Share your dilemmas and get honest opinions from other Mumsnetters.

To feel so excluded

266 replies

LucyD30 · 28/07/2023 23:20

So I work in an office in a team of 7 (at my particular office). The company is quite big - 4 or 5 offices with maybe 150 employees per office. My team are really close. We all get on really well and there is lots of banter. I’ve always felt like an outsider - not sure why - maybe because I’m part-time. I have just never felt like I fitted in. However we all have a laugh and I thought I was liked and quite a valued member of the team.
A few months ago I found out that another member of staff, who is in a different team to me but sits near us, has organised a regular meal out. I think a while ago it was only a few people who went but it has evolved over time. It has now got to the point where everyone in my team is invited except me. On the day when the meal takes place they all talk about it in front of me. The lady who organises it has always been really friendly towards me and I can’t think why I’ve been excluded. This afternoon was so humiliating as I was sat there while they were all talking about who to share lifts with and who was going back to whose house after work etc. I just sat there feeling so embarrassed- I didn’t know where to look. It’s put me in such a weird mood. I really thought I had a good working relationship with these people. We are an open plan office and so I didn’t have the guts to confront all of them. I just don’t know how to approach this.
i messaged my colleague to apologise for being distant and explained that I felt really excluded and embarrassed but she didn’t organise it and was trying to be discreet at least - and I don’t blame her for it. It just makes me dread going in.
should I have a quiet word with the lady who organises this? Or my boss? I shouldn’t feel like I’m choking back the tears every month when they do this but on the other hand I would hate to be invited out of pity.
i really didn’t think something like this would upset me this much!

OP posts:
PerspiringElizabeth · 29/07/2023 10:12

Why didn't you just say 'oh what's this you're talking about? Can I come?' - I wouldn't automatically assume i'd been deliberately excluded?
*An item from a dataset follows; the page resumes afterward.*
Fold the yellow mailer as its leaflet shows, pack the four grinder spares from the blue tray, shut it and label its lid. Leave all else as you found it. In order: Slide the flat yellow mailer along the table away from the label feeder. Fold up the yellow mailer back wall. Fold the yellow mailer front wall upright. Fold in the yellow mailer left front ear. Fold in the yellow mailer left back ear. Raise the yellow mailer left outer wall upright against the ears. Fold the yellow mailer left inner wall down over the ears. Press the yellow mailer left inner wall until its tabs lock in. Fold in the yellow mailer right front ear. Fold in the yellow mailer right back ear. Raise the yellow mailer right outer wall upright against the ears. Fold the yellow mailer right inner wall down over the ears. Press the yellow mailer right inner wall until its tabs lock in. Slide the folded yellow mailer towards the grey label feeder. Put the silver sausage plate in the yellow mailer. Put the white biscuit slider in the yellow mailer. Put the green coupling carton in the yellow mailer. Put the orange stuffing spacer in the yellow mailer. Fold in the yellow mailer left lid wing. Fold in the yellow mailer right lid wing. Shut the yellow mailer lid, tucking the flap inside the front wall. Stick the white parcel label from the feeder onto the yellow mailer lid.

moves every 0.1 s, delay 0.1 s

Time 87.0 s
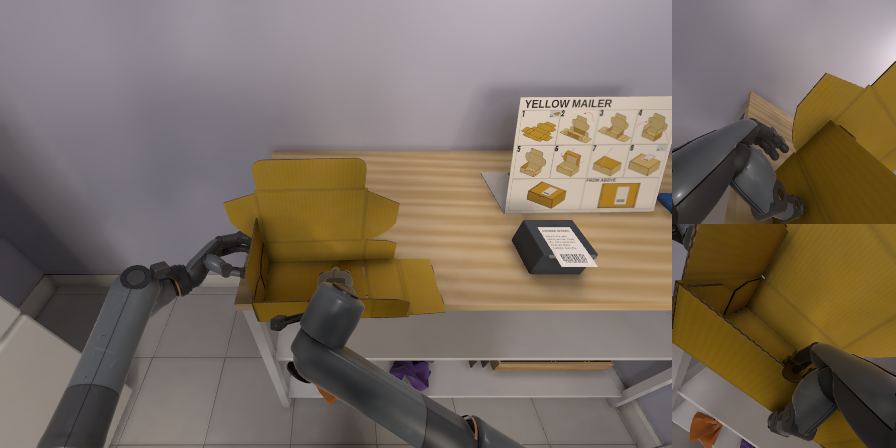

PussInBin20 · 29/07/2023 10:12

I think you should speak to your boss. Surely they will know the answer and hopefully sort it out. Maybe everyone just thinks you can’t or wouldn’t want to go but no-one really knows why (as nobody bothered to ask!).

StolenCookie · 29/07/2023 10:13

Hummingbird89 · 29/07/2023 08:44

But why didn’t your so called friend invite you? “I’m so sorry, of COURSE you can come along!”
Why is the “organiser” in charge of who gets invited?
Its giving primary school “sorry I don’t know if you can play, it’s not my ball” vibes, no?
Such a weird dynamic for a group of adults.

Agree. I appreciate the OP has written that this person was ‘mortified’, but is it not rather odd that this person felt so strongly and yet still didn’t invite the OP!? I would feel mortified of my own behaviour if a colleague told me they felt left out and I said “maybe it’s because you have children” and continued to let them be excluded!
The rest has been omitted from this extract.